Le lendemain de notre départ du Callao, nous avons eu
l’occasion d’observer un phénomène très curieux et assez rare, que
les marins appellent « la mer de sang. » Quoique la côte ne fût pas
très éloignée, elle était cependant hors de vue, le temps presque
calme, un peu couvert. Aux environs de midi, et sans transaction,
nous vîmes les eaux passer du vert à un rouge peu éclatant, à
reflets faux, mais absolument rouges. La teinte n’était pas uniforme ;
le changement de couleur se produisait par grandes plaques aux
contours indécis, assez voisines les unes des autres. De temps en
temps, l’eau reprenait sa teinte habituelle ; mais, poursuivant
toujours notre route, nous ne tardions pas à entrer dans de
nouvelles couches d’eau colorée, et nous naviguâmes ainsi pendant
plus d’une heure. La couleur primitive, d’un vert pâle, reparut alors
brusquement, et peu de temps après nous avons revu l’eau tout à
fait bleue.
On explique ce phénomène d’une manière aussi claire
qu’insuffisante, en disant que la coloration accidentelle de la mer est
due à la présence d’un nombre infini d’animalcules ; s’ils sont blancs,
on a la mer de lait ; s’ils sont phosphorescents, on a la mer
lumineuse ; s’ils sont rouges, on a la mer de sang. Voilà qui est bien
simple. Mais pourquoi ces petites bêtes sont-elles là et non ailleurs ?
Ah ! dame ! Elles sont là… parce que…
On n’a pas pu m’en dire davantage.
Du Callao à Panama, la distance est d’environ 1,500 milles ;
nous l’avons franchie en six jours et demi. Ce n’était pas trop de
temps pour mettre un peu d’ordre dans nos cerveaux fatigués. Cette
revue du monde entier à toute vapeur laisse tant d’idées et rappelle
tant de souvenirs qu’il est nécessaire de se recueillir un peu pour
classer dans l’esprit et la mémoire ces fugitives images.
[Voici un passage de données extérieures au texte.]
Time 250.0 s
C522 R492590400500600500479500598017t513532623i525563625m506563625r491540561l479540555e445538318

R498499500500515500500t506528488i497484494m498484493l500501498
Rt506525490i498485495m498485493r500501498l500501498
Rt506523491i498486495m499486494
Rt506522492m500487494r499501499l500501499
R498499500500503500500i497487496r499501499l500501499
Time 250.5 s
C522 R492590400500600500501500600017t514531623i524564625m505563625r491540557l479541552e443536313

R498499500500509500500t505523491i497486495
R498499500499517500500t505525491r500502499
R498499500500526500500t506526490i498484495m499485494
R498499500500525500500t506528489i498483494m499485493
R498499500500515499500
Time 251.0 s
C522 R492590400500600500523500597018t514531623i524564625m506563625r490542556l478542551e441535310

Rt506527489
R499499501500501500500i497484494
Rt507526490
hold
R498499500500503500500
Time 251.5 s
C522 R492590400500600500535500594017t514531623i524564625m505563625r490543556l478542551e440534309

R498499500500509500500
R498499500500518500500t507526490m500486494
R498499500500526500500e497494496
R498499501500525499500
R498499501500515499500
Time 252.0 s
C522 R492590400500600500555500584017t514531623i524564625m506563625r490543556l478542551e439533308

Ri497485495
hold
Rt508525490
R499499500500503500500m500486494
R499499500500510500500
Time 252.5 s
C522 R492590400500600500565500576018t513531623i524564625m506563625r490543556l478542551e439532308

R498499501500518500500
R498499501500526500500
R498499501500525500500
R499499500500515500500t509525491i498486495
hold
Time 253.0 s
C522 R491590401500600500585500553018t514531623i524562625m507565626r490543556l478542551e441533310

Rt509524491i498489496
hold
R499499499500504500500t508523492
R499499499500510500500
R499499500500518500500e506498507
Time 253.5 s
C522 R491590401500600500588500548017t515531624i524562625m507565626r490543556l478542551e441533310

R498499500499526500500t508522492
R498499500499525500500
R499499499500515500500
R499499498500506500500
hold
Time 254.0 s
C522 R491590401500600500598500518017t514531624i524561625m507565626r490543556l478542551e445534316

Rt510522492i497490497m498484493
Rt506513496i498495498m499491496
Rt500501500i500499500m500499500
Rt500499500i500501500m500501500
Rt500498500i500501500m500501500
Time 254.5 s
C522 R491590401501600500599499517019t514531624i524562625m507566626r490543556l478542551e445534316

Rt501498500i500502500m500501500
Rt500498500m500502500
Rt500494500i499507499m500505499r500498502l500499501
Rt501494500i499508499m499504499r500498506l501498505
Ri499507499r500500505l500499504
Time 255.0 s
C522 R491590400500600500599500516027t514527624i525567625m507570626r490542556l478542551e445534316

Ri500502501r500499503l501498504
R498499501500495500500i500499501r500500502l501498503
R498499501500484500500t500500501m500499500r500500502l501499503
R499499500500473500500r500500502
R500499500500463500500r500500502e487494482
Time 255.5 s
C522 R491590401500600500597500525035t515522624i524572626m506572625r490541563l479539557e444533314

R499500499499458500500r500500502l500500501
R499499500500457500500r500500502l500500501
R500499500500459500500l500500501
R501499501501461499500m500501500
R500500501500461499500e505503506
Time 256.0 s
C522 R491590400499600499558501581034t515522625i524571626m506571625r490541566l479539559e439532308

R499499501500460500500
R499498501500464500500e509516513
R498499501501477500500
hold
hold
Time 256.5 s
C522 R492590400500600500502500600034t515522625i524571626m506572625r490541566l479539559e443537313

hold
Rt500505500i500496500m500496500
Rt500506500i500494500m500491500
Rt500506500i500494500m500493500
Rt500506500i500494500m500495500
Je constate cependant que nous commençons à nous faire à ce
« diorama » de pays et de peuples. Nous voyons mieux, nous nous
attardons moins aux détails ; nos surprises sont moins grandes
lorsque nous nous trouvons en présence de tableaux nouveaux et
en contact avec d’autres êtres ; de même qu’en regagnant le bord
nous possédons le calme du marin qui supporte la tempête avec la
même insouciance que le beau fixe. En résumé, notre éducation de
voyageur est en bonne voie, et j’espère qu’elle sera terminée
lorsque nous atteindrons les rivages asiatiques.
Le 10 novembre, nous avons coupé l’équateur pour la seconde
fois, mais sans aucune fête ni baptême, puisque nous sommes tous
devenus vieux loups de mer et porteurs de certificats en règle,
délivrés, il y a deux mois et demi, par l’estimable père Tropique. Le
charme des magnifiques nuits étoilées nous a fait prendre en
patience la chaleur parfois accablante des après-midi, et, sans
fatigue ni mauvais temps, nous avons atteint, dans la nuit du 13 au
14, les eaux paisibles du golfe de Panama.